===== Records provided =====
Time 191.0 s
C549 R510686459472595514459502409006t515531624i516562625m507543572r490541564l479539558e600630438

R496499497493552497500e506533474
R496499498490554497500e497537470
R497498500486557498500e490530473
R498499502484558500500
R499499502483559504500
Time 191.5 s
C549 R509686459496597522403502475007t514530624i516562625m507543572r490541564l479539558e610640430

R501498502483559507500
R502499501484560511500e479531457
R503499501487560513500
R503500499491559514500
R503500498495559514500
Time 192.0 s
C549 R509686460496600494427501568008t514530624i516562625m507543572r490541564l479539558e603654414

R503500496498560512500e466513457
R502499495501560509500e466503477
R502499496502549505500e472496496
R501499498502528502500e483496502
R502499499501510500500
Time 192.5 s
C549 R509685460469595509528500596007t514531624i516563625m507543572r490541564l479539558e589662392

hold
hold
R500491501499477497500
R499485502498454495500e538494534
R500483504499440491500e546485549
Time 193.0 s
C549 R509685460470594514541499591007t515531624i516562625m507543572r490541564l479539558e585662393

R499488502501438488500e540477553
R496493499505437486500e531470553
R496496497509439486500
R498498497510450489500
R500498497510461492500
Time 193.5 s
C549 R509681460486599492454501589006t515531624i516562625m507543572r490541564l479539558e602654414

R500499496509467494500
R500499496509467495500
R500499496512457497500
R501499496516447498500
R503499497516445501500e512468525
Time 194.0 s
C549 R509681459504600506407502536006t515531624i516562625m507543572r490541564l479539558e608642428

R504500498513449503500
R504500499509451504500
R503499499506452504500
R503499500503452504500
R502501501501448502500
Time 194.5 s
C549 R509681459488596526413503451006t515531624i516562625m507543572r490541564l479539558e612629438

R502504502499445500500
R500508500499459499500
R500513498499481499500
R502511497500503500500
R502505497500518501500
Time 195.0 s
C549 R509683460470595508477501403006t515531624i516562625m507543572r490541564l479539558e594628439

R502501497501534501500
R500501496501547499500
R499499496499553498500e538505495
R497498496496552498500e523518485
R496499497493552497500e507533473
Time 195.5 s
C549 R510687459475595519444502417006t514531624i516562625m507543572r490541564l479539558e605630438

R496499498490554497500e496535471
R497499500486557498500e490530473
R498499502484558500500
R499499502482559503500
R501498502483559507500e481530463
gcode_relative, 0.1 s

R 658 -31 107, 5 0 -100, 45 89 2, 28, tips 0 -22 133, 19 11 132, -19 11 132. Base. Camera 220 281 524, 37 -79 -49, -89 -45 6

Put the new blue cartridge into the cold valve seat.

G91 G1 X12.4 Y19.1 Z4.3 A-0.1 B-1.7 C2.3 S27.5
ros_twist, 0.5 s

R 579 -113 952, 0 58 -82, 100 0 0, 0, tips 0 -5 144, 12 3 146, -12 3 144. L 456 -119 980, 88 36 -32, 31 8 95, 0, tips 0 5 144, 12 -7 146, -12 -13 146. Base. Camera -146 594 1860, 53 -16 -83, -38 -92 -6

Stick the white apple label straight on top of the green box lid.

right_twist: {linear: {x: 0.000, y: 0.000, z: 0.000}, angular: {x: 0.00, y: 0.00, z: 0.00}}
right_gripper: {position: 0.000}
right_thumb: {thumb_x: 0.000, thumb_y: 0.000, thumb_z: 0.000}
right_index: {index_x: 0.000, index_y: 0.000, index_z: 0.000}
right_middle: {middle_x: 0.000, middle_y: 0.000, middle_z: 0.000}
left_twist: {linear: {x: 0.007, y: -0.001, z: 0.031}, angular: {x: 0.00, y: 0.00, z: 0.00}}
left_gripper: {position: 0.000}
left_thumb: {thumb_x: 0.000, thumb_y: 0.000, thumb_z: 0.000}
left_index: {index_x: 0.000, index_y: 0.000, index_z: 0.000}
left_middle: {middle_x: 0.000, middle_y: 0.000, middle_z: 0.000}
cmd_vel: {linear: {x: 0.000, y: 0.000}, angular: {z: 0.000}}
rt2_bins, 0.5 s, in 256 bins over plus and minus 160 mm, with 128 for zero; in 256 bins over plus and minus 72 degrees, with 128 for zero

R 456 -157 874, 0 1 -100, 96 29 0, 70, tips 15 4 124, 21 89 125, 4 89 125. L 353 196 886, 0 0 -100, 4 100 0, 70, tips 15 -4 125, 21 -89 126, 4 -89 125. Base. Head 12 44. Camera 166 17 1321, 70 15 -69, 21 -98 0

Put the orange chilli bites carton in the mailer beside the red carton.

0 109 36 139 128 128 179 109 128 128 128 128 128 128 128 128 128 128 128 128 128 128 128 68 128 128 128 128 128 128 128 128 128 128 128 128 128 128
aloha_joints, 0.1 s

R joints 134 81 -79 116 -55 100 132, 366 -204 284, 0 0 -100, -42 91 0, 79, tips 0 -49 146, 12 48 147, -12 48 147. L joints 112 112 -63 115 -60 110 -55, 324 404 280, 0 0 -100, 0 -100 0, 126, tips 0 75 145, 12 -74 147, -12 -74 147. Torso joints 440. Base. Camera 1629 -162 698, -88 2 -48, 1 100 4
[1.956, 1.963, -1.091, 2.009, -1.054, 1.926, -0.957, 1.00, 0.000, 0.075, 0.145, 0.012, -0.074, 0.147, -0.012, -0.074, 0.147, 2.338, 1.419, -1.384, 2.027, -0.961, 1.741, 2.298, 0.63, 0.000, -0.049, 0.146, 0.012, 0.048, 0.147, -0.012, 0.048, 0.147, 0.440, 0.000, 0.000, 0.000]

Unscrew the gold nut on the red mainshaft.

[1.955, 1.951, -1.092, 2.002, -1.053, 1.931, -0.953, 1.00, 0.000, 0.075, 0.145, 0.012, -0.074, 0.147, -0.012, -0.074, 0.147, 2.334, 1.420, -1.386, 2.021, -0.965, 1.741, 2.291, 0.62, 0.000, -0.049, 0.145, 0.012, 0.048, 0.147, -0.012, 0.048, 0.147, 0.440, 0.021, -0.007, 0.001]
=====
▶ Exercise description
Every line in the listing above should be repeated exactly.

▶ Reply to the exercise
Time 191.0 s
C549 R510686459472595514459502409006t515531624i516562625m507543572r490541564l479539558e600630438

R496499497493552497500e506533474
R496499498490554497500e497537470
R497498500486557498500e490530473
R498499502484558500500
R499499502483559504500
Time 191.5 s
C549 R509686459496597522403502475007t514530624i516562625m507543572r490541564l479539558e610640430

R501498502483559507500
R502499501484560511500e479531457
R503499501487560513500
R503500499491559514500
R503500498495559514500
Time 192.0 s
C549 R509686460496600494427501568008t514530624i516562625m507543572r490541564l479539558e603654414

R503500496498560512500e466513457
R502499495501560509500e466503477
R502499496502549505500e472496496
R501499498502528502500e483496502
R502499499501510500500
Time 192.5 s
C549 R509685460469595509528500596007t514531624i516563625m507543572r490541564l479539558e589662392

hold
hold
R500491501499477497500
R499485502498454495500e538494534
R500483504499440491500e546485549
Time 193.0 s
C549 R509685460470594514541499591007t515531624i516562625m507543572r490541564l479539558e585662393

R499488502501438488500e540477553
R496493499505437486500e531470553
R496496497509439486500
R498498497510450489500
R500498497510461492500
Time 193.5 s
C549 R509681460486599492454501589006t515531624i516562625m507543572r490541564l479539558e602654414

R500499496509467494500
R500499496509467495500
R500499496512457497500
R501499496516447498500
R503499497516445501500e512468525
Time 194.0 s
C549 R509681459504600506407502536006t515531624i516562625m507543572r490541564l479539558e608642428

R504500498513449503500
R504500499509451504500
R503499499506452504500
R503499500503452504500
R502501501501448502500
Time 194.5 s
C549 R509681459488596526413503451006t515531624i516562625m507543572r490541564l479539558e612629438

R502504502499445500500
R500508500499459499500
R500513498499481499500
R502511497500503500500
R502505497500518501500
Time 195.0 s
C549 R509683460470595508477501403006t515531624i516562625m507543572r490541564l479539558e594628439

R502501497501534501500
R500501496501547499500
R499499496499553498500e538505495
R497498496496552498500e523518485
R496499497493552497500e507533473
Time 195.5 s
C549 R510687459475595519444502417006t514531624i516562625m507543572r490541564l479539558e605630438

R496499498490554497500e496535471
R497499500486557498500e490530473
R498499502484558500500
R499499502482559503500
R501498502483559507500e481530463
gcode_relative, 0.1 s

R 658 -31 107, 5 0 -100, 45 89 2, 28, tips 0 -22 133, 19 11 132, -19 11 132. Base. Camera 220 281 524, 37 -79 -49, -89 -45 6

Put the new blue cartridge into the cold valve seat.

G91 G1 X12.4 Y19.1 Z4.3 A-0.1 B-1.7 C2.3 S27.5
ros_twist, 0.5 s

R 579 -113 952, 0 58 -82, 100 0 0, 0, tips 0 -5 144, 12 3 146, -12 3 144. L 456 -119 980, 88 36 -32, 31 8 95, 0, tips 0 5 144, 12 -7 146, -12 -13 146. Base. Camera -146 594 1860, 53 -16 -83, -38 -92 -6

Stick the white apple label straight on top of the green box lid.

right_twist: {linear: {x: 0.000, y: 0.000, z: 0.000}, angular: {x: 0.00, y: 0.00, z: 0.00}}
right_gripper: {position: 0.000}
right_thumb: {thumb_x: 0.000, thumb_y: 0.000, thumb_z: 0.000}
right_index: {index_x: 0.000, index_y: 0.000, index_z: 0.000}
right_middle: {middle_x: 0.000, middle_y: 0.000, middle_z: 0.000}
left_twist: {linear: {x: 0.007, y: -0.001, z: 0.031}, angular: {x: 0.00, y: 0.00, z: 0.00}}
left_gripper: {position: 0.000}
left_thumb: {thumb_x: 0.000, thumb_y: 0.000, thumb_z: 0.000}
left_index: {index_x: 0.000, index_y: 0.000, index_z: 0.000}
left_middle: {middle_x: 0.000, middle_y: 0.000, middle_z: 0.000}
cmd_vel: {linear: {x: 0.000, y: 0.000}, angular: {z: 0.000}}
rt2_bins, 0.5 s, in 256 bins over plus and minus 160 mm, with 128 for zero; in 256 bins over plus and minus 72 degrees, with 128 for zero

R 456 -157 874, 0 1 -100, 96 29 0, 70, tips 15 4 124, 21 89 125, 4 89 125. L 353 196 886, 0 0 -100, 4 100 0, 70, tips 15 -4 125, 21 -89 126, 4 -89 125. Base. Head 12 44. Camera 166 17 1321, 70 15 -69, 21 -98 0

Put the orange chilli bites carton in the mailer beside the red carton.

0 109 36 139 128 128 179 109 128 128 128 128 128 128 128 128 128 128 128 128 128 128 128 68 128 128 128 128 128 128 128 128 128 128 128 128 128 128
aloha_joints, 0.1 s

R joints 134 81 -79 116 -55 100 132, 366 -204 284, 0 0 -100, -42 91 0, 79, tips 0 -49 146, 12 48 147, -12 48 147. L joints 112 112 -63 115 -60 110 -55, 324 404 280, 0 0 -100, 0 -100 0, 126, tips 0 75 145, 12 -74 147, -12 -74 147. Torso joints 440. Base. Camera 1629 -162 698, -88 2 -48, 1 100 4
[1.956, 1.963, -1.091, 2.009, -1.054, 1.926, -0.957, 1.00, 0.000, 0.075, 0.145, 0.012, -0.074, 0.147, -0.012, -0.074, 0.147, 2.338, 1.419, -1.384, 2.027, -0.961, 1.741, 2.298, 0.63, 0.000, -0.049, 0.146, 0.012, 0.048, 0.147, -0.012, 0.048, 0.147, 0.440, 0.000, 0.000, 0.000]

Unscrew the gold nut on the red mainshaft.

[1.955, 1.951, -1.092, 2.002, -1.053, 1.931, -0.953, 1.00, 0.000, 0.075, 0.145, 0.012, -0.074, 0.147, -0.012, -0.074, 0.147, 2.334, 1.420, -1.386, 2.021, -0.965, 1.741, 2.291, 0.62, 0.000, -0.049, 0.145, 0.012, 0.048, 0.147, -0.012, 0.048, 0.147, 0.440, 0.021, -0.007, 0.001]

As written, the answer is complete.